As part of the commemoration, representatives of the Institute of National Remembrance – Rafał Kościański Ph.D., the Director of the IPN Spokesperson’s Office, Dorota Lewsza Ph.D., Deputy Director of the office of International Cooperation and Blanka Kamińska-Pienkos –together with representatives of the Chancellery of the President of the Republic of Poland –Agata Talarków from the Office for Cooperation with the Polish Community and Krzysztof Orzechowski from the Office of Awards and Nominations – as well as Kuba Sitarski, representing the residential community of ‘Marszałkowska 60’, which takes care of the commemoration – laid wreaths and lit candles at the plaque honoring the tragic wartime fate of the Willenberg family.
On this solemn day, tribute was paid to Samuel Willenberg, who survived the Treblinka extermination camp and escaped during a prisoner uprising, as well as to his sisters, Ita and Tamara, who perished there.
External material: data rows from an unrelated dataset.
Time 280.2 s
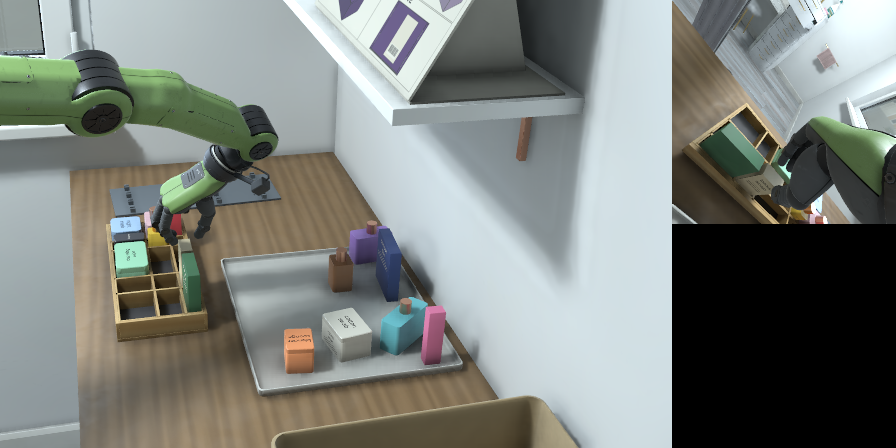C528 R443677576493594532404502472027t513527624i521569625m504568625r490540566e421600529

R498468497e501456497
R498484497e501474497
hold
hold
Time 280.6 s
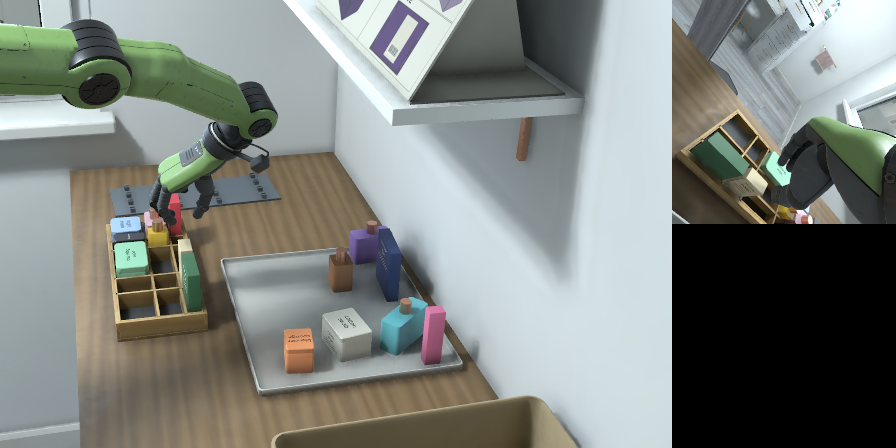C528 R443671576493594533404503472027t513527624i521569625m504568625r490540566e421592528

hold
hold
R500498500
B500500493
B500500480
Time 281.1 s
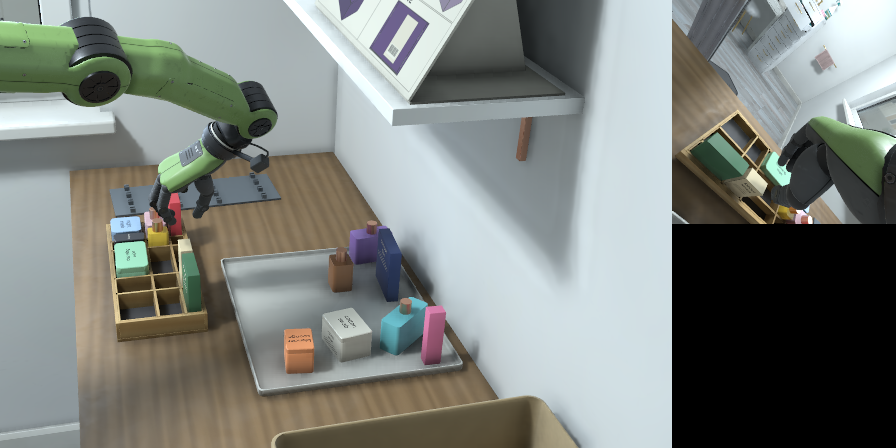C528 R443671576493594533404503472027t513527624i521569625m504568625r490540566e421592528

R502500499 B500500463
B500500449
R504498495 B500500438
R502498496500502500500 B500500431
The joint commemoration also provided a moment to reflect on the value of human life and the responsibility to preserve and pass on the truth of the Holocaust to future generations, both as a warning and as a testament to the strength of humanity.
Samuel Willenberg was a soldier of the Polish Army and the Home Army, a prisoner of the Treblinka II extermination camp, and a participant in the 1943 revolt. He also took part in the Warsaw Uprising and, after the war, became a sculptor and painter. Despite the traumatic experiences he endured during the German occupation of Poland, he continued to return to his homeland until the end of his life. He passed away on 19 February 2016, in Tel Aviv.
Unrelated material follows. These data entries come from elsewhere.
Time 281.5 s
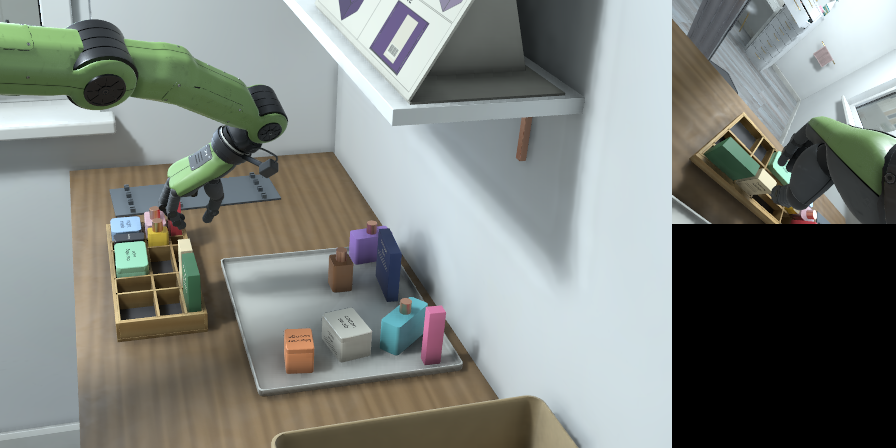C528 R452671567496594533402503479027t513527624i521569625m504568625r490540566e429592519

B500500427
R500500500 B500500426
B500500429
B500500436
After emigrating to Israel in 1950, Samuel and his wife Krystyna frequently visited Poland, both privately and as guides for Israeli youth. They became advocates of positive Polish-Jewish relations, openly acknowledging both the tragic and the inspiring events that connected these two communities of Polish citizens during the brutal German occupation.
In 2023, the Institute of National Remembrance, in cooperation with the ‘Marszałkowska 60’ residential community, commemorated Samuel Willenberg and his father Perec – a painter, artist, and art educator – with a memorial plaque at the tenement house at 60 Marszałkowska Street in Warsaw. During the Warsaw Uprising, Samuel’s father, the Jewish synagogal artist Prof. Perec Willenberg, hid there under the name Baltazar Karol Pękosławski.
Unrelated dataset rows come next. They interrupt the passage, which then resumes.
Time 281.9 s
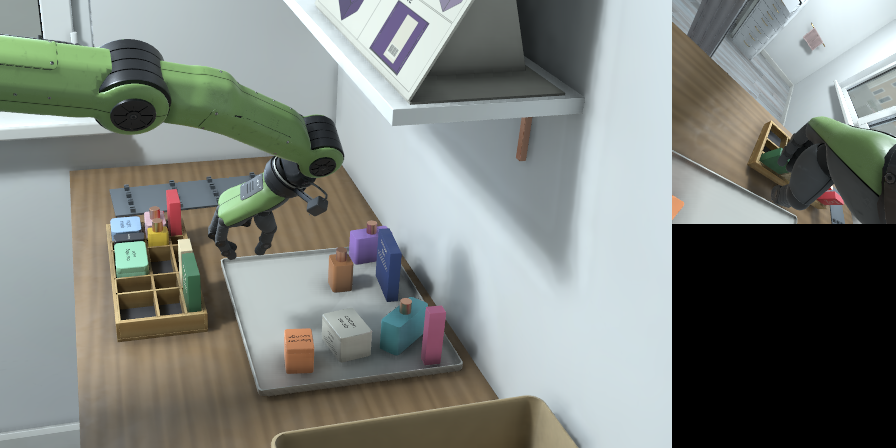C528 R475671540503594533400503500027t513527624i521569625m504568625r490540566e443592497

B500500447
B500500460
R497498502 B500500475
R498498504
On the forty-first day of the Warsaw Uprising, a mortar shell struck the building, destroying two floors and stopping just above Perec’s room. Perec was lying on his bed, covered in rubble. At his son Samuel’s urging, he decided to wait out the bombardment in the basement. On the way down, he sketched a depiction of the Merciful Christ on the stairwell ceiling in charcoal. It was the head of Christ against a cross, with the inscription: “Jesus, I trust in You” and the signature: “drawn by B. Pękosławski, 11 September 1944.” As Ada Willenberg later recalled, tenants believed the building had been spared thanks to this depiction created by her father-in-law.
In January 2020, the Institute of National Remembrance brought a collection of fifteen sculptures by Samuel Willenberg from Israel to Poland. The works depict the daily reality of life in the extermination camp, giving voice to individual victims and capturing collective scenes, such as the camp uprising on 2 August 1943, or the escape of a small group of survivors.
Despite the global pandemic, the project reached a wide Polish audience, in part thanks to a virtual exhibition created by the IPN (https://lastwitness.eu/) and online workshops for youth exploring representations of the Holocaust in art. Onceit became possible, the exhibition, supplemented with excerpts from the artist’s memoirs in English, Polish, and Hebrew, was presented in several locations across Poland, including sites of former German concentration camps in Bełżec, Sobibor, and Majdanek.
The exhibition and educational project, based on Willenberg’s works, were made possible thanks to the generosity and trust of the artist’s widow, Ada Krystyna Willenberg, who continues her husband’s legacy in preserving the memory of the Holocaust, particularly among younger generations.